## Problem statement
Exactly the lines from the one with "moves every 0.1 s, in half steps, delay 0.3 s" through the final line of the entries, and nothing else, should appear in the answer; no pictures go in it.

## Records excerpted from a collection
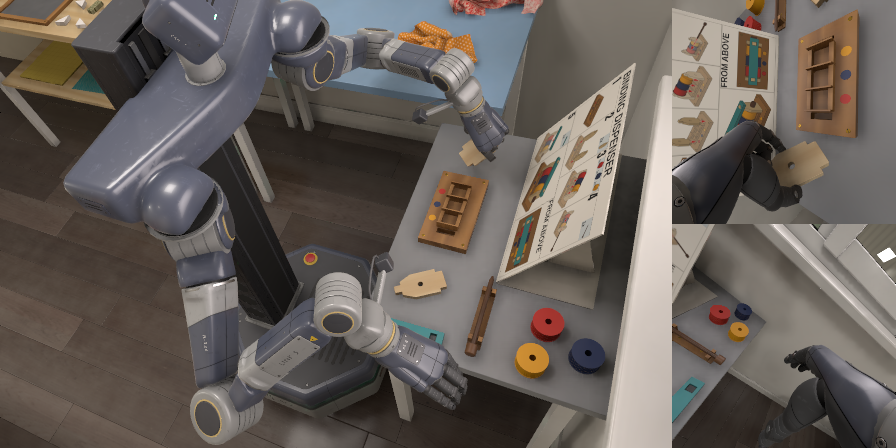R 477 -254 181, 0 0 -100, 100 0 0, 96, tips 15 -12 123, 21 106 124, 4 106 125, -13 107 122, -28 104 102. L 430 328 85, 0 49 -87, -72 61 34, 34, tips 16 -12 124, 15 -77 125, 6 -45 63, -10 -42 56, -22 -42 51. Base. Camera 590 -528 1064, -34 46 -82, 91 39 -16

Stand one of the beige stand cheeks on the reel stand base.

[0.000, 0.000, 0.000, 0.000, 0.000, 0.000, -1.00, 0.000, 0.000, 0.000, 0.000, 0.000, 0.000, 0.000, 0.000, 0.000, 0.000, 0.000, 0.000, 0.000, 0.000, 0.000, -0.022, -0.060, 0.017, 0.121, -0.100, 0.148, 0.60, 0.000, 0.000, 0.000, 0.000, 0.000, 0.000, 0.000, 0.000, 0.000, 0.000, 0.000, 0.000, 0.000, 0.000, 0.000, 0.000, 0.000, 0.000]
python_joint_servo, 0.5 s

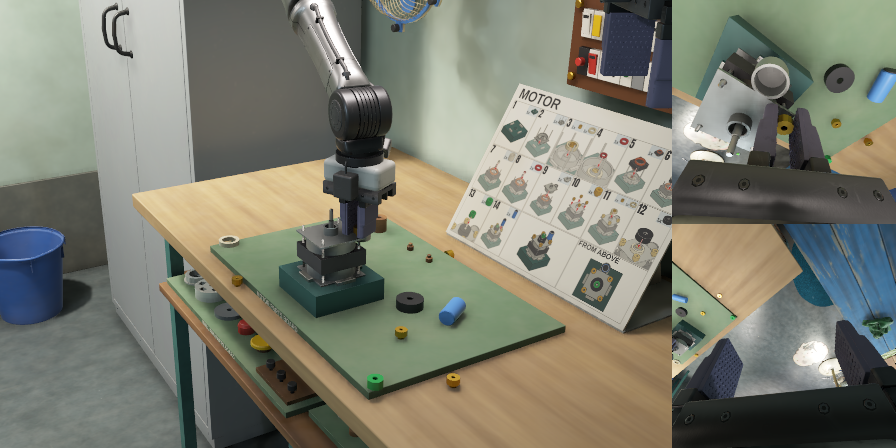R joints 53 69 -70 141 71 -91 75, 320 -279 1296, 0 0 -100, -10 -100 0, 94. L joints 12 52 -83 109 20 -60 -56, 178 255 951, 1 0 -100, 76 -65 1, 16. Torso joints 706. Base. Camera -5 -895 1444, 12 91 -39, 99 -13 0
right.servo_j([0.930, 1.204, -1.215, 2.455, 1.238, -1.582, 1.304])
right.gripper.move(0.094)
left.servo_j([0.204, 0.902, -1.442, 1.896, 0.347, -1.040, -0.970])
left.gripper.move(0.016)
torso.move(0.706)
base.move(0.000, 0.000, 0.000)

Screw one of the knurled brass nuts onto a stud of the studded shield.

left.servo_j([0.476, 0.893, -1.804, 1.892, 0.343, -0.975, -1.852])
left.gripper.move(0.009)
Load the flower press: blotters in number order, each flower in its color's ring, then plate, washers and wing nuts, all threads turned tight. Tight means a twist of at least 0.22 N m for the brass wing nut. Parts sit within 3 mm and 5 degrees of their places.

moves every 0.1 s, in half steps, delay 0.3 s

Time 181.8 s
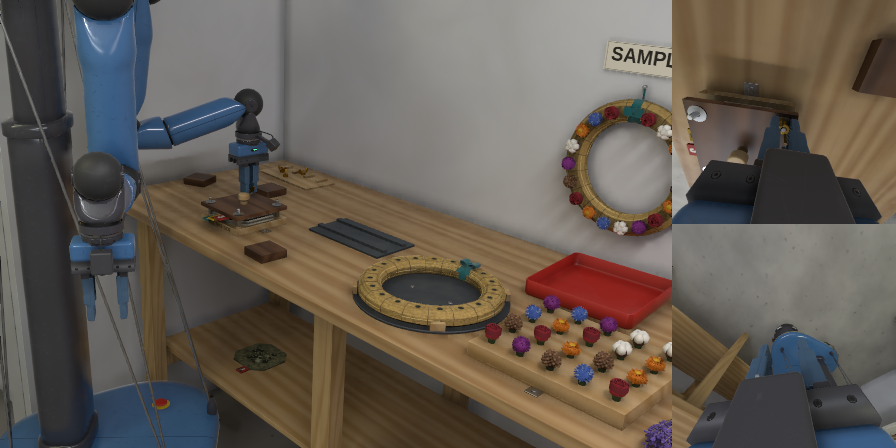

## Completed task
moves every 0.1 s, in half steps, delay 0.3 s

Time 181.8 s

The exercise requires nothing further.